5. Then immediately after the cuts by CVS's PBM subsidiary, "CVS faxed and e-mailed these same pharmacies solicitation letters asking if they were interested in selling their businesses to the chain."
6. In one solicitation letter, CVS head of acquisitions wrote that as a pharmacist himself he knows “what independents are experiencing right now: declining reimbursements, increasing costs, a more complex regulatory environment.”
7. This is known as 'squeeze and buy.' Use control of one part of the supply chain to squeeze competitors in another part of the industry. Then buy them out at a reduced cost.
8. When confronted with it by independent pharmacists in front of Maryland state regulators, CVS lobbyists said the reimbursement cuts were simply the result of a 'computer glitch'.
9. Given that CVS already has control of the health care industry through its stores and PBM, adding another leverage point - a giant health insurance company - seems ludicrous.
10. Instead of being able to buy Aetna, CVS should have to divest its PBM (and probably its 1000 urgent care center). Otherwise the health conglomerate acts like a crime boss. Now, here's why antitrust lawyers wouldn't see it that way.
11. Antitrust laws are designed to protect the commercial and thus political liberty of Americans through decentralizing power. But modern libertarian/statist views don't see power. They see econometric models predicting efficiency.
12. CVS's ownership of multiple assets in the same industry supply chain is known as 'vertical integration'. The theory of Chicago School is that it would be irrational for CVS to do this to independent pharmacies. After all, CVS is now selling less to independents. Irrational.
13. Vertical integration, like CVS-Aetna, AT&T-Time Warner, Google-Youtube, Disney-Fox-Hulu, Amazon-AWS, etc, is understood as generally efficient. Aka a good thing. Their models, by airbrushing power out of their assumptions, simply do not account for obvious abuses.

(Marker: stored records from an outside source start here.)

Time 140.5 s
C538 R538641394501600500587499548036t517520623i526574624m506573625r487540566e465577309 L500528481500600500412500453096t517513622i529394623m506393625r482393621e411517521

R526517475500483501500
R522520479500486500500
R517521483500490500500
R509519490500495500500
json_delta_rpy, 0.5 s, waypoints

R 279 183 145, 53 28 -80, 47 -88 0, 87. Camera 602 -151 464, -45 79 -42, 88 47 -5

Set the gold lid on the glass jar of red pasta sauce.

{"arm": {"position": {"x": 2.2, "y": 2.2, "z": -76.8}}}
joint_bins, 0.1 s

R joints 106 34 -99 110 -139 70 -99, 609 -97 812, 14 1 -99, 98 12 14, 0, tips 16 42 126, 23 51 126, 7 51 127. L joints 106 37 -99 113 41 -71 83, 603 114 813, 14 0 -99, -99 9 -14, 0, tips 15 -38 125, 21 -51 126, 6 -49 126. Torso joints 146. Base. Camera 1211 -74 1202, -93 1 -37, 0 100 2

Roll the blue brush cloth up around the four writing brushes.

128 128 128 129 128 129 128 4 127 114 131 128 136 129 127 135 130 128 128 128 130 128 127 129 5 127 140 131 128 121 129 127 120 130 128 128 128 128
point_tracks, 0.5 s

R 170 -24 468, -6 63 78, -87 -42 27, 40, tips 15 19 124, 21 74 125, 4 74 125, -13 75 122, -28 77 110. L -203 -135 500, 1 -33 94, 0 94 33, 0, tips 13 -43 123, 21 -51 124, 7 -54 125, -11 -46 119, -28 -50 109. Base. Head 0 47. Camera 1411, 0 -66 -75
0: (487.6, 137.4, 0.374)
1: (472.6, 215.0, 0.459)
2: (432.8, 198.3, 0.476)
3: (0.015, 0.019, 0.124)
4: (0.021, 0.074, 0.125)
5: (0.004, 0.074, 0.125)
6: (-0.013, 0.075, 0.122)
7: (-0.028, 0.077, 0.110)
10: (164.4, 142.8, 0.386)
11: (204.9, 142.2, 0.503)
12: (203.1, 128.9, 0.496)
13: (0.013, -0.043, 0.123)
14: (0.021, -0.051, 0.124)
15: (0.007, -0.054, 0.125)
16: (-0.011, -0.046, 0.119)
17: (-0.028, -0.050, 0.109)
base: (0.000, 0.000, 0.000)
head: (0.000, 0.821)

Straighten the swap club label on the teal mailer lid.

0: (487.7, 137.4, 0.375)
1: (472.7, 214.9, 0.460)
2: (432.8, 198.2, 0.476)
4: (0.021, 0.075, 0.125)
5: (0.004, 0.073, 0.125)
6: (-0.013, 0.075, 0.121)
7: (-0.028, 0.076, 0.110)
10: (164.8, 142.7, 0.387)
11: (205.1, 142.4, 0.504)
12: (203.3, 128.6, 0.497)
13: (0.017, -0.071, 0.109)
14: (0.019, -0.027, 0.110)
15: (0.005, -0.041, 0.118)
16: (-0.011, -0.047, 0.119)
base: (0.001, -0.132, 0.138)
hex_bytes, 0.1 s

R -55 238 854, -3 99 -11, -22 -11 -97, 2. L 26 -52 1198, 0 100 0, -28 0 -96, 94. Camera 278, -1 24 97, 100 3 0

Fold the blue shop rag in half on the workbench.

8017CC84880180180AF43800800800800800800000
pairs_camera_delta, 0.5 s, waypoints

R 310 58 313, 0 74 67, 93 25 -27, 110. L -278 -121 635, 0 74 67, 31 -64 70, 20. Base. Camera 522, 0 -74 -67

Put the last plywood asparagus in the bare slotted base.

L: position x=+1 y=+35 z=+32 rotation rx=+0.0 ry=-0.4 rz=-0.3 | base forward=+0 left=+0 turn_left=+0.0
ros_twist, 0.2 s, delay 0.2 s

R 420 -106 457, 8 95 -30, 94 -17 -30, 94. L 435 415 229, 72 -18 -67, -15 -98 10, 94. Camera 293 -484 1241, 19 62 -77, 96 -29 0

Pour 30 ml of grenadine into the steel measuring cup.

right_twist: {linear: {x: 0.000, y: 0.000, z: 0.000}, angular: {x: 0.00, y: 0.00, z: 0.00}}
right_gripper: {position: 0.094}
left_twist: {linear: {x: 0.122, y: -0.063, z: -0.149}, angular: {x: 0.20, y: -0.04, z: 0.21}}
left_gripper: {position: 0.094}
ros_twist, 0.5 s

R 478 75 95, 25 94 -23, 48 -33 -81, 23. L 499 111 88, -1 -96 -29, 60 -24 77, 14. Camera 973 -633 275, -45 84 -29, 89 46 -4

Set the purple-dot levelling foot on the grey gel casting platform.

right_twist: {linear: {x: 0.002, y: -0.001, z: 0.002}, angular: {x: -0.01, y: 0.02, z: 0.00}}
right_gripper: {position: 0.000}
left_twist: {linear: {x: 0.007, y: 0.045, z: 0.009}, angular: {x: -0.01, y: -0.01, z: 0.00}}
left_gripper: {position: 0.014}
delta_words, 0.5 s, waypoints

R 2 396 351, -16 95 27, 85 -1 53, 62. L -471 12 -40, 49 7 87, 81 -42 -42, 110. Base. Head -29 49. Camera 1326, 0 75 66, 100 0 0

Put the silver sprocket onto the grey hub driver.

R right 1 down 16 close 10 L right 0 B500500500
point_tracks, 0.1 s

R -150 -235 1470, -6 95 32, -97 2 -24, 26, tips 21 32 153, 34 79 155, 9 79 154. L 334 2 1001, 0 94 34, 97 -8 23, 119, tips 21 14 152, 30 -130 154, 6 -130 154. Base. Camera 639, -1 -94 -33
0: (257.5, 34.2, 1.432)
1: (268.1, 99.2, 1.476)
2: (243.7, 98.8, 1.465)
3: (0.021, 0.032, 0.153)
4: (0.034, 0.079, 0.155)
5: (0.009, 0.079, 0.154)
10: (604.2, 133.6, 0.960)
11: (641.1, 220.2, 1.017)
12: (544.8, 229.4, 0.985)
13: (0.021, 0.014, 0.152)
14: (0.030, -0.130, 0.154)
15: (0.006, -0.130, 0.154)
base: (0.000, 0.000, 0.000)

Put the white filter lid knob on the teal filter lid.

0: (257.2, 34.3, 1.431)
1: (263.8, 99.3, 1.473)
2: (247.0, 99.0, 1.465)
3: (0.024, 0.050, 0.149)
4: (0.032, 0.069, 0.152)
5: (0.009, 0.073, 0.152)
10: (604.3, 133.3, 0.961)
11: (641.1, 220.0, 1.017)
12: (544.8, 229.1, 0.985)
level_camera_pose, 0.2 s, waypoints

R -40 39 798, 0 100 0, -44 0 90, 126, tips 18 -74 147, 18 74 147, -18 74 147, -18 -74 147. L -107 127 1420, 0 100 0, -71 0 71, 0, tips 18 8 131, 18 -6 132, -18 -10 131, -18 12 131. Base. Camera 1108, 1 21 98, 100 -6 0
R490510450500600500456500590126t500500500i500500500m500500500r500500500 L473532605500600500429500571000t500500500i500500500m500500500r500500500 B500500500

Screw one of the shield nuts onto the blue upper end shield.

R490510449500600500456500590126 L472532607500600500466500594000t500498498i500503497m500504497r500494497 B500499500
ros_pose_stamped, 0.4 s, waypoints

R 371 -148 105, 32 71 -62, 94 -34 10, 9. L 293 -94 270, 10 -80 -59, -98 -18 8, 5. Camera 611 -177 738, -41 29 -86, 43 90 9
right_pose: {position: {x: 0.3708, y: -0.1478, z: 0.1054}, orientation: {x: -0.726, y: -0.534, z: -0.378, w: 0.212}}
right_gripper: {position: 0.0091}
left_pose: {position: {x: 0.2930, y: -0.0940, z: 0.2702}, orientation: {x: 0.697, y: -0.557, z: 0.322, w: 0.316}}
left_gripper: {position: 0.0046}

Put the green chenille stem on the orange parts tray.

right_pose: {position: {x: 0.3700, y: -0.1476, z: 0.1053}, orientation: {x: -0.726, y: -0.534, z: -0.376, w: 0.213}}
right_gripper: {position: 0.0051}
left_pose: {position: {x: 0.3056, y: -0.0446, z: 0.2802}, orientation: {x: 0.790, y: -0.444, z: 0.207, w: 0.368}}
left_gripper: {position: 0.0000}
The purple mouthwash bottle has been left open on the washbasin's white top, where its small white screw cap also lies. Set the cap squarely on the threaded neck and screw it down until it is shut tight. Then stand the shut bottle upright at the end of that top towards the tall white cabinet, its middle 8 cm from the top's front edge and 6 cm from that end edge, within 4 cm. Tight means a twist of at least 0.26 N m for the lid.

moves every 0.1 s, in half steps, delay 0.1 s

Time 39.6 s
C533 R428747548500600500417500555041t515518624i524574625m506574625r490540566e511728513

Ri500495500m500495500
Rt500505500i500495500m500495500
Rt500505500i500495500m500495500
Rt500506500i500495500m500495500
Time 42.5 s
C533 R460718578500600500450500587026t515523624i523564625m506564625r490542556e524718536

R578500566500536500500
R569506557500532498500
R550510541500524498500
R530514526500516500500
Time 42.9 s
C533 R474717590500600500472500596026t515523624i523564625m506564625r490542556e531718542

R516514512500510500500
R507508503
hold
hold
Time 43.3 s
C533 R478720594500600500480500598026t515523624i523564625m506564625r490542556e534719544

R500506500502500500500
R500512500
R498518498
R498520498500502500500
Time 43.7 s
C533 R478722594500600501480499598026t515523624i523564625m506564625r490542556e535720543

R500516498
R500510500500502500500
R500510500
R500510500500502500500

14. What CVS through Caremark is doing is theft. The company is stealing the property of independent pharmacists, and suppressing their income and wages. This is exactly what the Sherman Act was designed to address. Restraints of trade and monopolization.
15. It's especially outrageous that this is really coming to light because of CVS's attempt to get even bigger. The Trump DOJ is suing over AT&T-TW, a vertical merger. That's a big deal and a good first step. We'll see how they approach CVS-Aetna. State regulators can also act.